“You know what’s bloody awful?” Jaspers remarked as we carefully drove the lead truck along the ridge, just high enough so that we could check over it and see down the hill on the other side.
“Don’t say it,” I groaned.
He did it anyway. “No bloody air support. Are we really going to keep on rolling forward this slowly, stopping so we can creep up on each hill like we’re in one of those stupid combat exercises?”
I sighed, knowing that I was just making things worse by acknowledging him, but unable to put up with more of his complaining. “So what would you have us do?” I snapped, turning to glare at him. “Just floor it until we find him, and then deal with being caught off guard when we land in a potentially deadly combat situation?”

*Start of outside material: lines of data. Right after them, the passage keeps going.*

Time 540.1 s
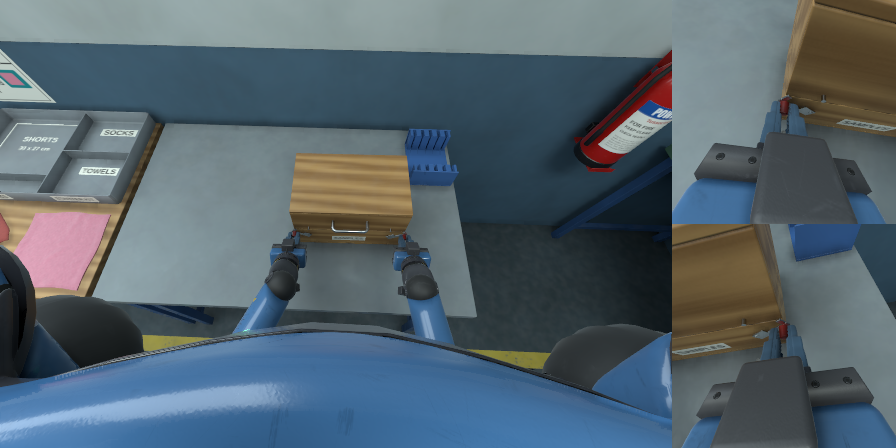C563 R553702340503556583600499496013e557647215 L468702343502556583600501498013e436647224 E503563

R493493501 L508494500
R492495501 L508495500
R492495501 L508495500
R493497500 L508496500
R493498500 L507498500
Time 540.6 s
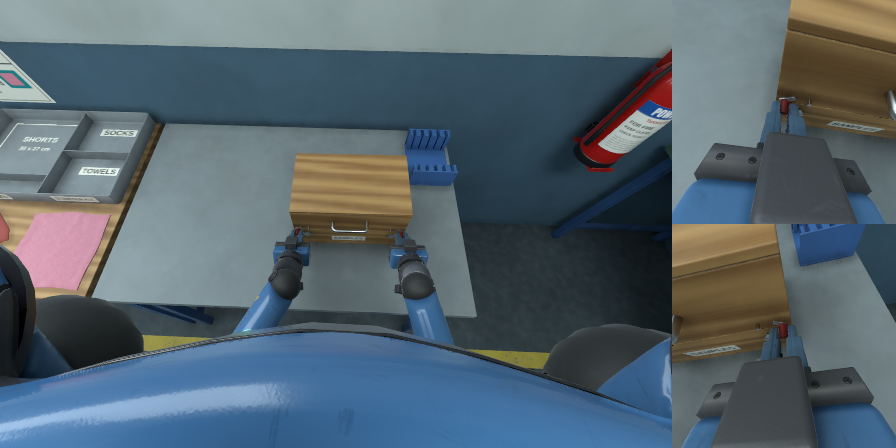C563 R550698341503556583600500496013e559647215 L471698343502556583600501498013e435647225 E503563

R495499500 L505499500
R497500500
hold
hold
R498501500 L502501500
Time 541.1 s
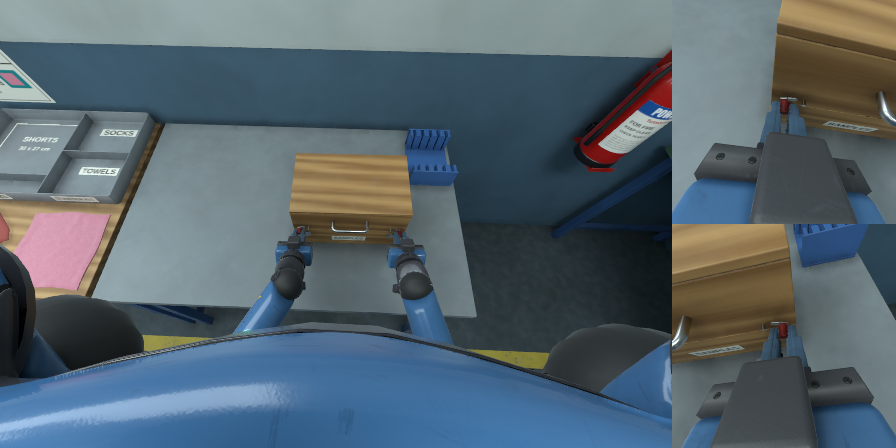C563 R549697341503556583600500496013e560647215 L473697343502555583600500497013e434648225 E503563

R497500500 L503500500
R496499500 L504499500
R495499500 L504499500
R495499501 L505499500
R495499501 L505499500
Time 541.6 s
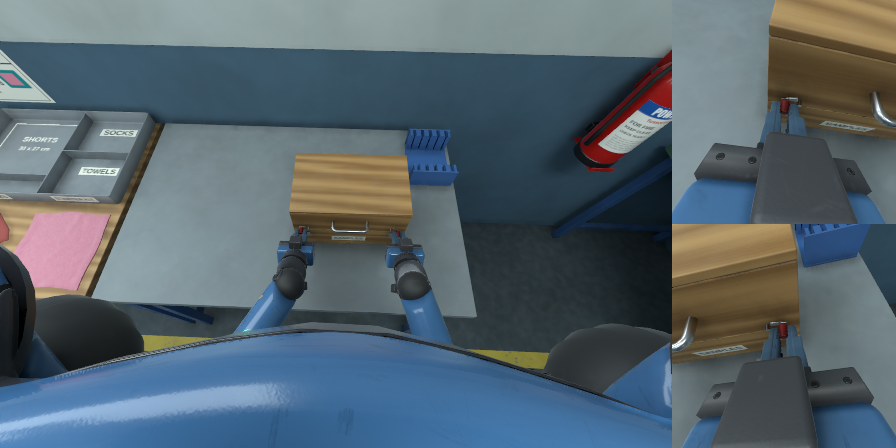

“Better than this, at least,” he grumbled, glaring out at the desert scrub ahead of us. “That’s all I have to say.”
I fought the urge to snarl something else, something I’d regret. Of course, this wasn’t all that he had to say. Give him another five minutes, and he’d have another complaint. At least, in adding ridiculous weapons to the trucks, he hadn’t managed to also destroy the air conditioning system, or this would truly be unbearable.
The trail, at least, hadn’t been hard to find. Returning back to the mostly destroyed Blue Diamond facility, we immediately discovered that the monster, which may or may not have been Nathaniel Hobbson, hadn’t made any particular effort to cover its tracks. It left a long trail in the sand and dirt behind it as it stumped away, a flattened impression as if it was half-dragging its body over the ground.
“Doesn’t look like any tracks I know,” Corinne remarked, straightening up from where she’d been kneeling to examine them. A couple men coughed as they shifted their eyes away from where her pants had been stretched tightly across her rear. “And there’s nothing else out here of this size.”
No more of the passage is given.